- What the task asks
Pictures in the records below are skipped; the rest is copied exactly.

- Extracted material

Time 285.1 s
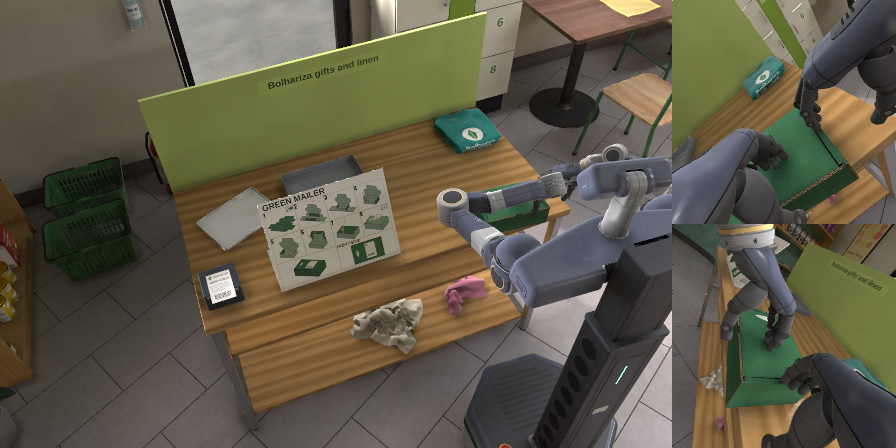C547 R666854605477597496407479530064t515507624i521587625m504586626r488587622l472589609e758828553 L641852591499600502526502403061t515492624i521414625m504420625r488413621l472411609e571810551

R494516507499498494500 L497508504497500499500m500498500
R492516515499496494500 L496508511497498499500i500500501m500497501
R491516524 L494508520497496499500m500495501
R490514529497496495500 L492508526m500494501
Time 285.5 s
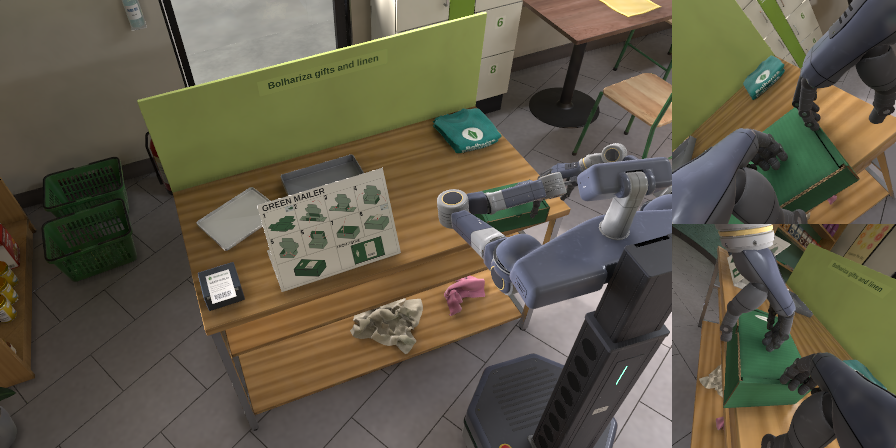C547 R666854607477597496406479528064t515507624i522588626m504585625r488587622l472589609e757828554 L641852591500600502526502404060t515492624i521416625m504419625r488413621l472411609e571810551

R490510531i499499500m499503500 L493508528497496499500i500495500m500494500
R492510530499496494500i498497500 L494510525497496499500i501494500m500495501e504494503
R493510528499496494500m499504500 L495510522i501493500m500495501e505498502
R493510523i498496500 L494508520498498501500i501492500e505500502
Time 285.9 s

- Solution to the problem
Time 285.1 s
C547 R666854605477597496407479530064t515507624i521587625m504586626r488587622l472589609e758828553 L641852591499600502526502403061t515492624i521414625m504420625r488413621l472411609e571810551

R494516507499498494500 L497508504497500499500m500498500
R492516515499496494500 L496508511497498499500i500500501m500497501
R491516524 L494508520497496499500m500495501
R490514529497496495500 L492508526m500494501
Time 285.5 s
C547 R666854607477597496406479528064t515507624i522588626m504585625r488587622l472589609e757828554 L641852591500600502526502404060t515492624i521416625m504419625r488413621l472411609e571810551

R490510531i499499500m499503500 L493508528497496499500i500495500m500494500
R492510530499496494500i498497500 L494510525497496499500i501494500m500495501e504494503
R493510528499496494500m499504500 L495510522i501493500m500495501e505498502
R493510523i498496500 L494508520498498501500i501492500e505500502
Time 285.9 s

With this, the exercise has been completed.